= Bosniak-Serb Alliance =

Political party in the Sandžak region of Serbia

The Bosniak-Serb Alliance (Бошњачко-српски савез; abbr. БОСС / BOSS) is a political party in the Sandžak region of Serbia, established in October 2022. Its leader is Samir Tandir, who was a leading figure in Muamer Zukorlić's political movement for several years and served in the National Assembly of Serbia from 2020 to 2022 as a member of the Justice and Reconciliation Party (Stranka pravde i pomirenja, SPP).

==History==
Samir Tandir was a member of the SPP and its antecedent parties between 2010 and 2022 and was a prominent ally of Chief Mufti Muamer Zukorlić. When the latter figure died in November 2021, control of the SPP passed to his son, Usame Zukorlić. Tandir had a poor relationship with the party's new leadership and did not seek re-election to the national assembly in 2022. He resigned from the party after the election, accusing it of carrying out "North Korea-style purges" of dissident voices and moving away from its original purpose.

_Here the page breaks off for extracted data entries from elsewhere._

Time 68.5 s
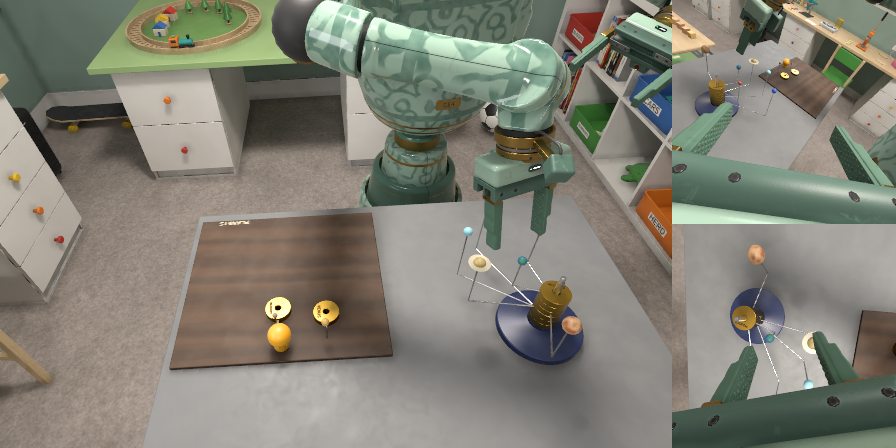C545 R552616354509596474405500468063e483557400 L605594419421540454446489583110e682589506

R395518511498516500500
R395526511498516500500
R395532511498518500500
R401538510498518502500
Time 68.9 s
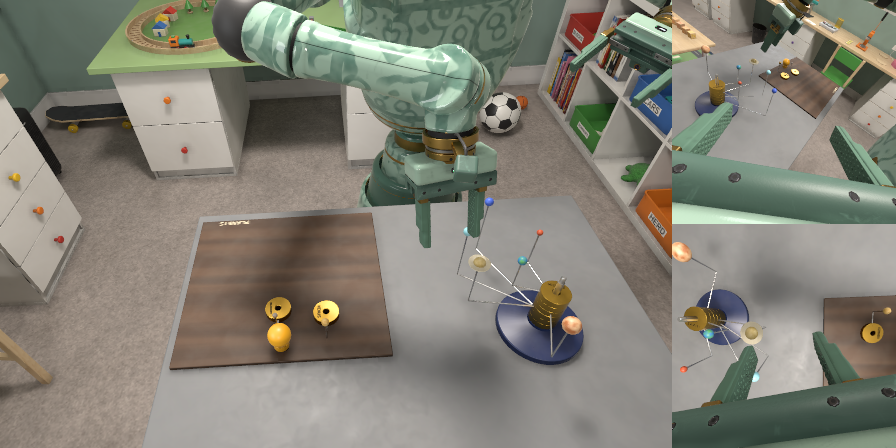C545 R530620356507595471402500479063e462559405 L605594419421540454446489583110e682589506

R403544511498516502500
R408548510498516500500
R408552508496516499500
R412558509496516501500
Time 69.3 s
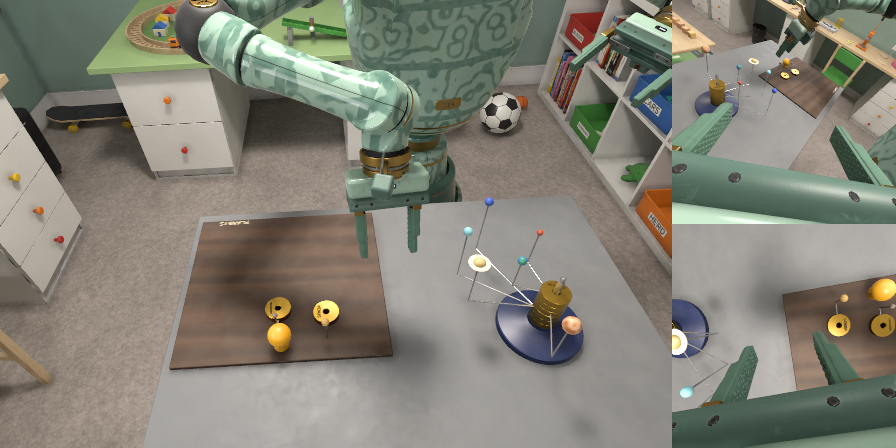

In leaving the SPP, Tandir indicated that he would establish a new political party called the Bosniak-Serb Alliance. The party was officially launched in October 2022, with Tandir chosen as president of its initiative committee.

An electoral list aligned with the party contested the 2022 elections for the Bosniak National Council. The list bearer was Admir Muratović, an independent member of the Novi Pazar city assembly.